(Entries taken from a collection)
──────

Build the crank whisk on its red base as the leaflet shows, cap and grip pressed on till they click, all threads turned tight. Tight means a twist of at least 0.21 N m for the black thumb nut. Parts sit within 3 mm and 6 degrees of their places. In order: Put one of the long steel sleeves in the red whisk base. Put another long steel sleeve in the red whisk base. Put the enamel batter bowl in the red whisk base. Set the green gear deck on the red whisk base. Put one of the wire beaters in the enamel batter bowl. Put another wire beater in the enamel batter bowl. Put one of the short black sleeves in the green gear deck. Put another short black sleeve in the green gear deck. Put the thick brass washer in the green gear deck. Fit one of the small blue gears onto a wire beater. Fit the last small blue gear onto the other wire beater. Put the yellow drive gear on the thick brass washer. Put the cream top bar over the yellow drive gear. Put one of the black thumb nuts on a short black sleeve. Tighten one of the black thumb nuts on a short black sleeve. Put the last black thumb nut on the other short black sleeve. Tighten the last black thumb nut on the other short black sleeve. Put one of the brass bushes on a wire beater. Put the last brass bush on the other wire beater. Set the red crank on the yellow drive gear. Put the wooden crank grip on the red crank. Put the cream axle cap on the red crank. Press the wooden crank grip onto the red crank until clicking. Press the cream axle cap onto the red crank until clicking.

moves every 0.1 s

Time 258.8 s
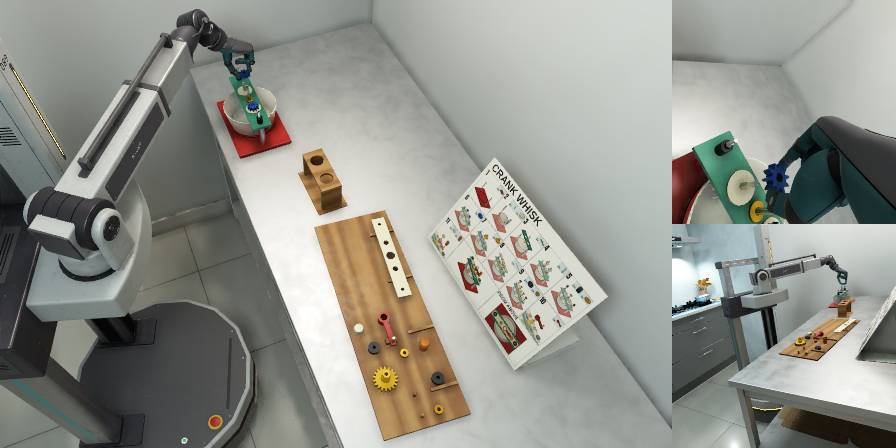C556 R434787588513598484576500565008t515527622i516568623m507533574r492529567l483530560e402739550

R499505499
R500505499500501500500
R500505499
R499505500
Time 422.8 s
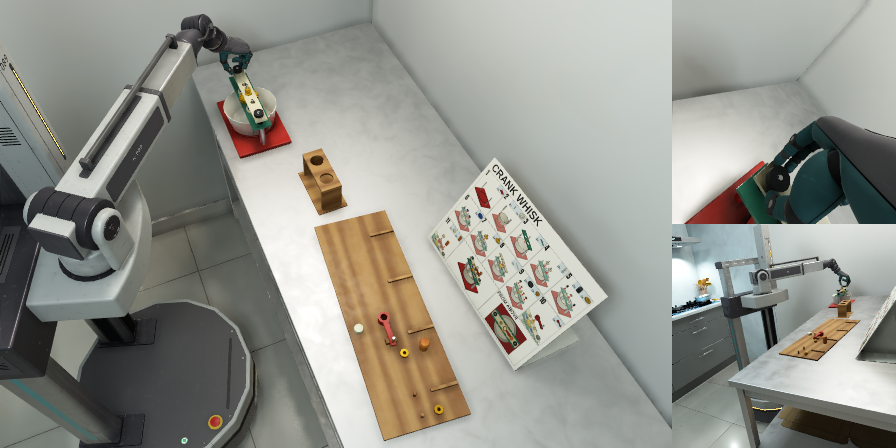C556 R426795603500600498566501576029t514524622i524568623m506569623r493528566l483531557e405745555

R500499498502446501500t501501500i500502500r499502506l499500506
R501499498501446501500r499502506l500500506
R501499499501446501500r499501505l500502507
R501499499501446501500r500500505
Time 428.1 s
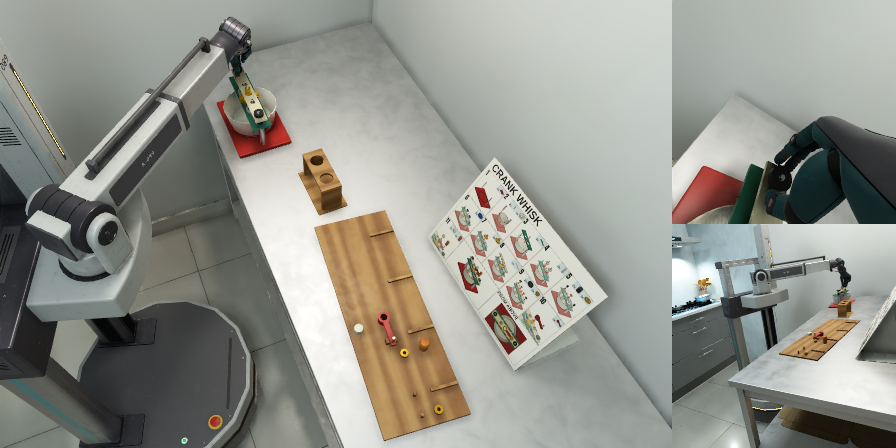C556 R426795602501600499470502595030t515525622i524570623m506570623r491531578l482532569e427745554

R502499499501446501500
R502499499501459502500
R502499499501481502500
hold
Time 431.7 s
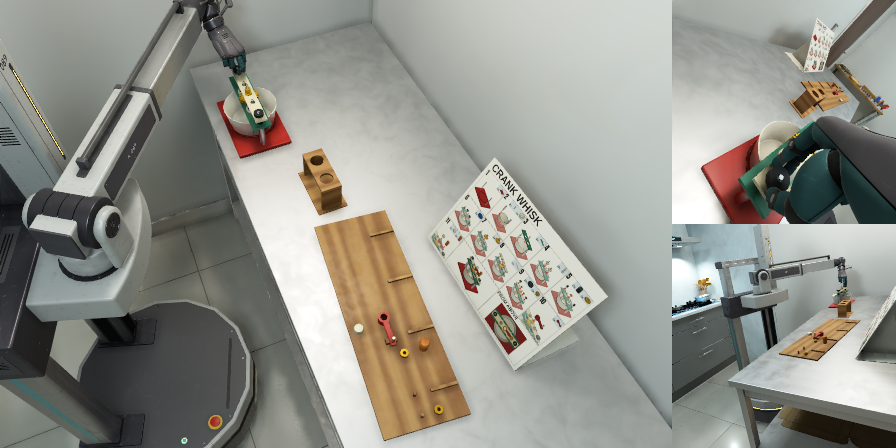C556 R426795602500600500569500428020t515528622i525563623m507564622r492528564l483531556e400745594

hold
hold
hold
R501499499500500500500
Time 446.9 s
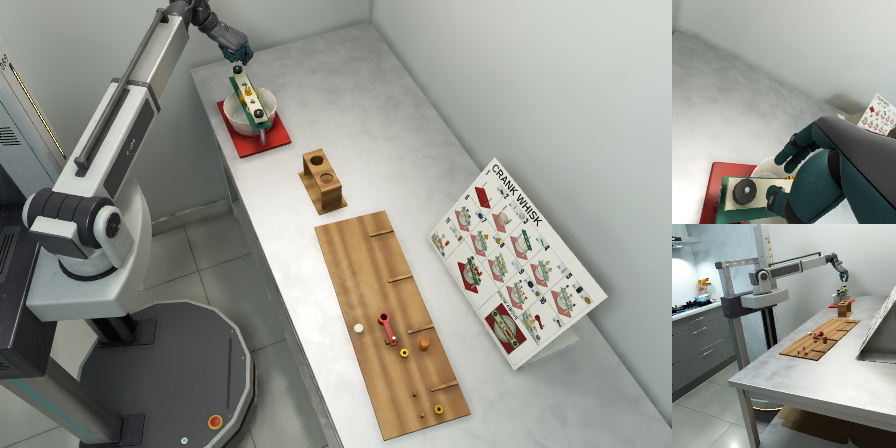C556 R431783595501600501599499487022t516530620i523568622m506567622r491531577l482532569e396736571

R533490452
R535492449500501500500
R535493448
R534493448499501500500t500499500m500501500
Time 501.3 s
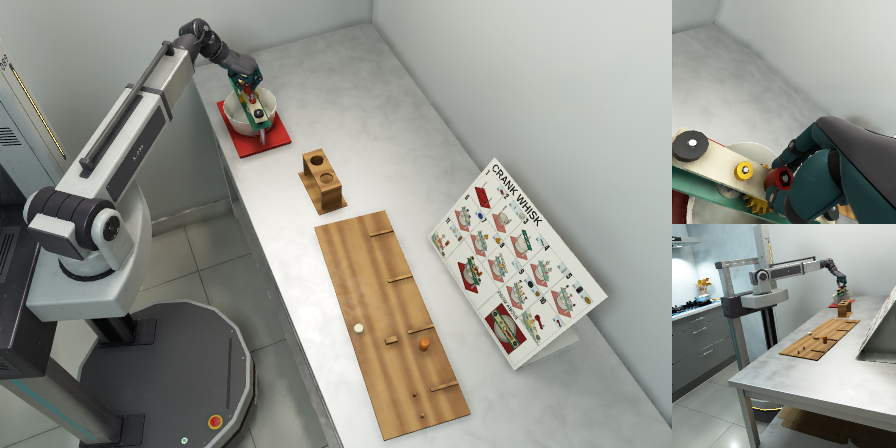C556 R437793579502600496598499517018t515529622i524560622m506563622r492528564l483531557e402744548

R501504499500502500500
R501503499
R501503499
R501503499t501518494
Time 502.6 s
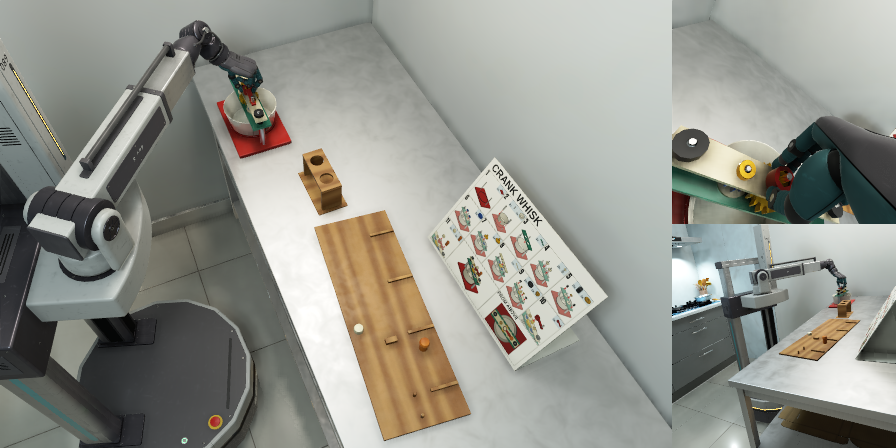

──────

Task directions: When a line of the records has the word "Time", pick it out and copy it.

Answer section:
Time 258.8 s
Time 422.8 s
Time 428.1 s
Time 431.7 s
Time 446.9 s
Time 501.3 s
Time 502.6 s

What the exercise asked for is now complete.